Federation and self-service

Traditionally with on-premises systems, data requests were fielded by a central team that ensured the data followed strict standards for security, quality and regulations. That model no longer works in the cloud where the volume of data grows exponentially and there is strong business demand for faster insights. A federated data management approach disperses data responsibilities along business lines to those who own the data. Its tenets include self-service and centralized tooling with central policies. The use of self-service allowed our teams to operate at their own pace on a single data usability platform.

Finding and accessing data with sloped governance

How do we set the right policies while empowering people to get their jobs done? Our approach is sloped governance based on risk. Foundational to this approach is the idea that not all data requires the same level of governance. The more data increases in its importance and riskiness, the greater the amount of governance we apply. In other words, we add greater controls around quality, access and security for each ascending level of data. A sloped governance approach places the right amount of governance at the right time in order to remain well-managed, yet encouraging innovation.

To illustrate how we can apply sloped governance, let’s walk through a business scenario with three types of data as they flow through an enterprise ecosystem.

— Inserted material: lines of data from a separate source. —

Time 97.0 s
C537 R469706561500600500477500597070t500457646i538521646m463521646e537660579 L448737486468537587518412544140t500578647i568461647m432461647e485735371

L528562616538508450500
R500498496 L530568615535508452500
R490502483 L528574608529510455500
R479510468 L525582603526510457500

For the purposes of the use case, we have a credit card transaction system with multiple databases within the application. The three types of data are:

Siloed data that never leaves the source system
Shared data that is accessed by the rest of the enterprise
High-value data that gets used in an important fraud detection use case

Next, we will look at how to apply sloped governance to each of these types of data in order to manage risk while enabling teams to be successful. We examine them through the following lenses:

Metadata: How you know where all your data is
Data quality: How you measure whether the data is good quality
Data access: How you manage who gets access to the data

Metadata

Metadata helps users find, evaluate and use the right data. It also enables organizations to understand the risk profile of their data ecosystem. The question is how much metadata an organization should capture. At Capital One, we used to apply the same metadata policy requirements across our datasets. But we experienced long turnaround times and lower quality metadata that made finding and using the right data challenging.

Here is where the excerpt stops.